What the federal government was denied through constitutional debate and ratification the nationalists have procured through masquerade, subterfuge and trickery. The very document designed to perpetuate principles of federalism has been de-constructed to destroy those principles, leaving us with the very form of government that those who framed and ratified our Constitution rejected.
What we presently have is not a limited central power, counterbalanced in federal union with independent sovereign states, but rather we are savaged through the repugnant perversion of power called totalitarianism.

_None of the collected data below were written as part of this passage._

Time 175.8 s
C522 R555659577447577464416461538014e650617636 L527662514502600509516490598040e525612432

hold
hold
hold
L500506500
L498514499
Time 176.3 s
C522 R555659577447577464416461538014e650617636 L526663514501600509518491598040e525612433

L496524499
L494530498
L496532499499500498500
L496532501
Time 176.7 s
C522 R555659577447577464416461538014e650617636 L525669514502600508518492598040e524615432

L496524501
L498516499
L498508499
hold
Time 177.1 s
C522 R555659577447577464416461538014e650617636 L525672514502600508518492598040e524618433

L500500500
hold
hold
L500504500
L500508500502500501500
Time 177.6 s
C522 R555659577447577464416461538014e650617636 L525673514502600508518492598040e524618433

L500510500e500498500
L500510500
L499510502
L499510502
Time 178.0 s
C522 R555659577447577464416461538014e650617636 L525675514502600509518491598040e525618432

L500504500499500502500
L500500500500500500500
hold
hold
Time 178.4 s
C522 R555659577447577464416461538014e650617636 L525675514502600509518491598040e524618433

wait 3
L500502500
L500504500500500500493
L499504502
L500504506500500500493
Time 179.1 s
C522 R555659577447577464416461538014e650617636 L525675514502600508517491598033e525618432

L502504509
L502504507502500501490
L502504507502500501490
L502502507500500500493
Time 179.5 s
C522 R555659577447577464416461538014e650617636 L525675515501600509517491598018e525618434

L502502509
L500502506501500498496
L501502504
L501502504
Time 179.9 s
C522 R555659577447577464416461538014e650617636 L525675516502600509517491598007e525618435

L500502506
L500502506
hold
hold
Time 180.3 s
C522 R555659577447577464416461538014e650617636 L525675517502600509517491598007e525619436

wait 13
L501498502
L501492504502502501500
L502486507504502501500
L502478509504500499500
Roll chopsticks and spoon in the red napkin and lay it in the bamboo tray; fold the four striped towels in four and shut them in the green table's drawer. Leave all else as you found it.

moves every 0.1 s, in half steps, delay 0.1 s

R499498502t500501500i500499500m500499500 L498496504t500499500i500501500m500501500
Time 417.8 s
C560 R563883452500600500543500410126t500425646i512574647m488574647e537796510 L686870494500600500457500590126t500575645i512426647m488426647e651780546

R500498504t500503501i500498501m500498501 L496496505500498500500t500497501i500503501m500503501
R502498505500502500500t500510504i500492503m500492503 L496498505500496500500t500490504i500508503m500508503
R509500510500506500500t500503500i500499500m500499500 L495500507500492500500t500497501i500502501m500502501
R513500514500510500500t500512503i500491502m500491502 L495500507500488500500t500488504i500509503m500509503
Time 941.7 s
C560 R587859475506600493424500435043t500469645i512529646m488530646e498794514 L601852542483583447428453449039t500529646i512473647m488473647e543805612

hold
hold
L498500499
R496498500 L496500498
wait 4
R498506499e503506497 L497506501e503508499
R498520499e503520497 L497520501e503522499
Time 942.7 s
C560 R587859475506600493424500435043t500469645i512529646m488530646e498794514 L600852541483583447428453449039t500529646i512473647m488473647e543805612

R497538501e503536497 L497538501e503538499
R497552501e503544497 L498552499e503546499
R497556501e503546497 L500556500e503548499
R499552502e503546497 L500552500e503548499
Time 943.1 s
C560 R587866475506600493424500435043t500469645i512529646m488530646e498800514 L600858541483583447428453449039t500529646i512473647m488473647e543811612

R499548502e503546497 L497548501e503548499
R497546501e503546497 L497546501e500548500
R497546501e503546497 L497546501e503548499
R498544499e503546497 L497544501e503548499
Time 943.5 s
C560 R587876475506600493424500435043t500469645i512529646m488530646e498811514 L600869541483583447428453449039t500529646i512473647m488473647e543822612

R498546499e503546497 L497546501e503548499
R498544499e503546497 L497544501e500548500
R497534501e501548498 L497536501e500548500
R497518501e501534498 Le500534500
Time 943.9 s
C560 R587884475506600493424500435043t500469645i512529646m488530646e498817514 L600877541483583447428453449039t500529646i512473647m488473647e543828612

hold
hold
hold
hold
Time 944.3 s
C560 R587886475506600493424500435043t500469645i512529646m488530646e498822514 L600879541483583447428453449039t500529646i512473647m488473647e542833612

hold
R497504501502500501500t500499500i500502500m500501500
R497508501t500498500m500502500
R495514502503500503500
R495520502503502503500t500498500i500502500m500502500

By deceptive “construction,” America has been duped into accepting a nationalist government, and by guided global “consensus” we will be conned to accept an internationalist government. The American concept of ordered liberty, threatened by an arrogant and increasingly bellicose dogma, will be forever changed into something wholly alien to our founding principles. We will be coerced by powers which demand we surrender every vestige of our hard-fought liberty to a “We know best” international socialist authority that demands every aspect of our lives fall in line with its freedom eradicating formula of “sustainability” and “smart growth.” What is sustainable? Nothing that is American... including our health care system, which is why the elites are so desperate to “reform” it out of existence.
The reason we must surrender that which works? Global control. Pseudo science has given us all manner of convenient crises so to achieve that most coveted objective: the population explosion hoax, the climate change hoax, the pandemic hoax, and a host of other globalist groupie gibberish that the “We know best” tyrants are manipulating to steal our wealth, our land, our health, and whatever else they deem “unsustainable” in their brave new world — Soon they will steal our very lives.
Americans do not need health care reform as much as we need government reform — and fast. Because if we cannot obtain it through the ballot box, then it must surely come by way of the ammo box.